Trouxe um livro muito fino de Bruxelas. É de Georges Perec. Je suis né é o título. Com grande curiosidade me detenho no relato de seus projetos de escrita e, com especial interesse, naquele que desse uma indicação da passagem do tempo, não só do tempo presente e da memória, mas também, e isso é o que parece importante para mim, da própria escrita.

O último de uma quadrilogia autobiográfica, o volume projetado serviria de moldura para os três anteriores. Ele o escreveria ao longo de doze anos, durante os quais descreveria doze lugares (ruas, praças de Paris, cruzes, etc.) que teriam sido importantes para ele por qualquer motivo. A cada mês, eu descreveria duas delas duas vezes: a primeira, seria uma descrição neutra do lugar no presente; a outra seria uma recriação do lugar na memória e seria feita de qualquer outro lugar.

Em seguida, ele colocaria os escritos em um envelope lacrado. Isso ele repetia por doze anos, ao final dos quais ele abria os envelopes e os copiava. Teria então, no total, duzentos e oitenta e oito envelopes e cada um dos doze lugares teria sido descrito duas vezes em cada um dos doze anos, ou seja, vinte e quatro vezes, dando uma ideia do envelhecimento dos lugares físicos, das memórias e da própria escrita. Deste modo, «o tempo da escrita, que foi, até ao presente momento, um tempo para nada, um tempo morto que se pretendia ignorar ou que só foi restabelecido arbitrariamente (L’emploi du temps), que sempre ficou fora do livro (mesmo em Proust), se tornaria aqui o eixo essencial ».

Sempre fui perseguida pela necessidade de dar conta na história, tanto em prosa quanto em poesia, da época em que escrevia. Pareceu-me e não me parece justo que esse tempo seja subtraído ou a necessidade de sua presença seja ocultada por meio de artifícios como introduzir o próprio autor na história, transformá-lo em personagem dela ou falar no majestoso plural ou, simplesmente, cientista, expressando suas próprias opiniões na terceira pessoa. Por isso queria que os meus cadernos de reflexões aparecessem em forma de “diários”, tal como foram escritos, sem subterfúgios ou ornamentos, evitando sujeitar o seu conteúdo a classificação, tema ou outro. Já não estamos no tempo em que se entendia que o leitor deveria ser guiado; ao contrário, deve-se propor um texto para que o leitor descubra nele possíveis itinerários.

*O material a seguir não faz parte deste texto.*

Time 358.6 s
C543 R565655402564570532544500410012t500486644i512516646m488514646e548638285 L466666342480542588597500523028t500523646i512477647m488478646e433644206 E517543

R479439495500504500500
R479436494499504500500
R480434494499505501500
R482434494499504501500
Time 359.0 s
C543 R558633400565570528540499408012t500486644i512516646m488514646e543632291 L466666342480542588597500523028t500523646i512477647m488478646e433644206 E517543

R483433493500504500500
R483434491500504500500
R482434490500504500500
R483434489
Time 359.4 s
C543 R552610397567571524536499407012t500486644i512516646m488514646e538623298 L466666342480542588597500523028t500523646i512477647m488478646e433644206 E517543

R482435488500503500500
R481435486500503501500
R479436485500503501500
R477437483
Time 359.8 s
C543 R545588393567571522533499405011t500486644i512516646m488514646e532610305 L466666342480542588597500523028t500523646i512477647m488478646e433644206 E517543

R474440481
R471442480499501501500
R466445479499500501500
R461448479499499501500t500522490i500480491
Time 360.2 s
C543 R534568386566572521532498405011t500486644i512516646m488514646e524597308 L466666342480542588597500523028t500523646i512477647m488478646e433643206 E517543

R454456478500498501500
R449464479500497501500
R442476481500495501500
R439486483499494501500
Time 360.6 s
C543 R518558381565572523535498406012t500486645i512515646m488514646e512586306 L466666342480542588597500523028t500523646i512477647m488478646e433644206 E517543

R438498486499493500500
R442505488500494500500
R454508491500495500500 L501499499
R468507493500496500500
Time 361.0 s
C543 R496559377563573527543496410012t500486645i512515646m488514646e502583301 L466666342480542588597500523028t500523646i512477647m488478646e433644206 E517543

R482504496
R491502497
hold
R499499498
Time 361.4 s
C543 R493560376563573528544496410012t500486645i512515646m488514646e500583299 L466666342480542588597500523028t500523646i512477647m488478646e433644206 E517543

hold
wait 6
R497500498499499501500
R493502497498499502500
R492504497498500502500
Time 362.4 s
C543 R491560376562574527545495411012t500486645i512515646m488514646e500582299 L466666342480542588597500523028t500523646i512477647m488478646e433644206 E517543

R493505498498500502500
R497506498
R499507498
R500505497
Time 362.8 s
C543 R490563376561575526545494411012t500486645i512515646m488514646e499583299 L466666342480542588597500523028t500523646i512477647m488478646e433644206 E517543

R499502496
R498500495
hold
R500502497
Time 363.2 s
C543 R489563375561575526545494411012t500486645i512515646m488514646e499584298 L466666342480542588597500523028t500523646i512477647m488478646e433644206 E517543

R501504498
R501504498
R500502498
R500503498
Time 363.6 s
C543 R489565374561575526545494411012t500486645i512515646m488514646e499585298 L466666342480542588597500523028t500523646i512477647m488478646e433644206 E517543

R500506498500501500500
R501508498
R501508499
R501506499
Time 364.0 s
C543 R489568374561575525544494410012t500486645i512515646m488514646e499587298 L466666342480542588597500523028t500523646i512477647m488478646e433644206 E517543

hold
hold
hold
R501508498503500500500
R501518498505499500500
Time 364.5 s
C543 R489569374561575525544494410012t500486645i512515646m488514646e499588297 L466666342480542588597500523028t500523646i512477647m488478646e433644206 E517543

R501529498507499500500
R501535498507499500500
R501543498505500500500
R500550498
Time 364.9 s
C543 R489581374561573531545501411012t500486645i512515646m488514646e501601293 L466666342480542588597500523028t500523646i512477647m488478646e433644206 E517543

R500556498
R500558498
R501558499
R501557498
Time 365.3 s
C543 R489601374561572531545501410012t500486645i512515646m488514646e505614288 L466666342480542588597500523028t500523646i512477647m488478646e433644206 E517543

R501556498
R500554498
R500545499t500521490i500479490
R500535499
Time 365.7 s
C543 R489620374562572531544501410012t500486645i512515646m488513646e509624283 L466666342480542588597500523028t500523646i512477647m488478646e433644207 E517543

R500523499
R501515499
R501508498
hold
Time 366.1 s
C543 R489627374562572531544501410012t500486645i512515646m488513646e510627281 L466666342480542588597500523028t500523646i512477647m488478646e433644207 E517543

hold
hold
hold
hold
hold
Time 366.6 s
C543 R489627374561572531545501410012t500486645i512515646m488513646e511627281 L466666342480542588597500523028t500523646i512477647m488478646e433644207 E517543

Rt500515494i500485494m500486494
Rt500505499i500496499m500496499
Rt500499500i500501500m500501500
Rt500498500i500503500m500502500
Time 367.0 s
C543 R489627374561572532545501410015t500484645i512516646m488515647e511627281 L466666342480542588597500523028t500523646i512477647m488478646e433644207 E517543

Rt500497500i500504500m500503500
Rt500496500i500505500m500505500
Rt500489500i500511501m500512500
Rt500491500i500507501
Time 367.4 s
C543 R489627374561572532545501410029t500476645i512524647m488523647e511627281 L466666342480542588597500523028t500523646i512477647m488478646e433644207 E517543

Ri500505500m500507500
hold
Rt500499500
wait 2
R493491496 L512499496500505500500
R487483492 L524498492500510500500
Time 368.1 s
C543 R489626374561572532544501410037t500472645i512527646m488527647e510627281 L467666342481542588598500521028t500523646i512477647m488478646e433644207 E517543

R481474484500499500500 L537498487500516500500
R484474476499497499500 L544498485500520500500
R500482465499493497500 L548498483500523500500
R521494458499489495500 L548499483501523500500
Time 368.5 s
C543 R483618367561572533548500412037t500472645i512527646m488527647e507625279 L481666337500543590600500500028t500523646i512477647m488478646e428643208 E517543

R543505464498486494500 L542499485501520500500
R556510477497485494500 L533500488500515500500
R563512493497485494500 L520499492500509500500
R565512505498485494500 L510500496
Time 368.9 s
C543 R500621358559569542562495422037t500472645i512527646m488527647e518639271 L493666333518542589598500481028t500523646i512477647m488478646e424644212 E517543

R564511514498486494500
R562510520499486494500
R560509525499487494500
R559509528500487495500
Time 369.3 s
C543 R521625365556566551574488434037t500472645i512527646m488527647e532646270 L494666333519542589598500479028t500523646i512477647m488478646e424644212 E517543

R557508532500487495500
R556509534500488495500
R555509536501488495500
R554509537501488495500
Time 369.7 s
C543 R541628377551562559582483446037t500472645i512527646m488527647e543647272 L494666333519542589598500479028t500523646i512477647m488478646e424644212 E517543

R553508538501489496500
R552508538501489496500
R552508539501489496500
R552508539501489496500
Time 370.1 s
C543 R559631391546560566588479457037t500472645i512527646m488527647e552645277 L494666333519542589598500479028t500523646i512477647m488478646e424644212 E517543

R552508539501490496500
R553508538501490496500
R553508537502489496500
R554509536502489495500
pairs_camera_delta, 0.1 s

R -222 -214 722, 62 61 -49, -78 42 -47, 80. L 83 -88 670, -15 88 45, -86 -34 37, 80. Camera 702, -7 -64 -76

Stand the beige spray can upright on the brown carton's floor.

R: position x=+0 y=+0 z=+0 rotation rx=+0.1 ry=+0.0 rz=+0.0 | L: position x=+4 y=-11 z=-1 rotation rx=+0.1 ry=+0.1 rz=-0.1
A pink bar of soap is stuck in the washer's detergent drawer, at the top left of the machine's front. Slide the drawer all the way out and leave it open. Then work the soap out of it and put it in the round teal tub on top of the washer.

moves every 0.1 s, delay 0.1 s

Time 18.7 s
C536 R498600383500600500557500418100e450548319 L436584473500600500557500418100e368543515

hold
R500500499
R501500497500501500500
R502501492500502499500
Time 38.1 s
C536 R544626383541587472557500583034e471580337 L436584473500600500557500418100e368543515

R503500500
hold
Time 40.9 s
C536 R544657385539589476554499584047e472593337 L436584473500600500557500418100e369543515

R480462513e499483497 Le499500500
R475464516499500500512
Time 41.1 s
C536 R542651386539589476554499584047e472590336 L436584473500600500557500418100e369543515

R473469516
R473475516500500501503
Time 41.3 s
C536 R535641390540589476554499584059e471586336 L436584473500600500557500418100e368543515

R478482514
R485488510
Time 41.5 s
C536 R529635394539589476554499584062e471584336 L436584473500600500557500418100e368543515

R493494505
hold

Meus cadernos pretendiam, e pretendem, amarrar as fronteiras entre os fragmentos autobiográficos, reflexivos, poéticos, etc., para mostrar a sucessão de planos mentais que ocorrem no dia-a-dia de acordo com a ordem dos atos diários e seus representação. Neste último caderno, os tempos se sobrepunham, o presente e o lembrado e, claro, a escrita, pois fazia parte do presente, desde que o dizia, o descrevia, e essa era a sua função. A escrita foi encontrada, sem que fosse preciso dizer, investida daquele presente e ao mesmo tempo contando-o, contando o modo como a memória emerge, se contém ou se esvai. Quase totalmente conseguido nos fragmentos “Groenendaal” e “Etterbeek”, com a consequente vertigem. Infelizmente, não consegui acompanhar. E vejam só, no final das minhas andanças (e deste texto), Perec veio mostrar-me o que queria fazer com um exemplo brilhante, um projeto que poderia perfeitamente ser, o de uma obra artística.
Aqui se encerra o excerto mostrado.